I understand that there is an error with dimensions in line dr=(r-v*v/2)*dT . But I have little knowledge of Matlab. Help to fix it, please. The code is small and simple. Maybe someone will find time to look
function [optionPrice] = upAndOutCallOption(S,r,v,x,b,T,dT)
t = 0;
dr=[];
pert=[];
while (t < T) & (S < b)
t = t + dT;
dr = (r - v.*v./2).*dT;
pert = v.*sqrt( dT ).*randn();
S = S.*exp(dr + pert);
end
if S<b
% Within barrier, so price as for a European option.
optionPrice = exp(-r.*T).* max(0, S - x);
else
% Hit the barrier, so the option is withdrawn.
optionPrice = 0;
end
end
Call from another function of this kind:
for k=1:amountOfOptions
[optionPrices(k)] = upAndOutCallOption(stockPrice(k)*o,riskFreeRate(k)*o,... volatility(k)*o, strike(k)*o, barrier(k)*o, timeToExpiry(k)*o, sampleRate(k)*o);
result(k) = mean(optionPrices(k));
end
Therefore, any difficulties.
It's good that you know the problem is within dr = (r - v.*v./2).*dT;. The command itself has many possible problems which also related to dimensions:
Here you are doing element-wise multiplication (because of the .*) with matrices, which requires (in the case of your command) that r has the same number of rows AND columns as v (since because of element-wise, v.*v/2 has the same size as v).

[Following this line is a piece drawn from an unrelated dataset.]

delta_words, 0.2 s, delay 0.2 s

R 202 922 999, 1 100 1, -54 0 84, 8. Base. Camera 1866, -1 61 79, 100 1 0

Moreover, it is unnecessary to do element-wise division with scalar number, that means there is no need to have ./2 in Matlab.
And, finally, since it's element-wise multiplication again, the matrix (r - v.*v./2) must also have the same number of rows and columns as matrix dT.
Check here for more information about Matlab's matrix operations.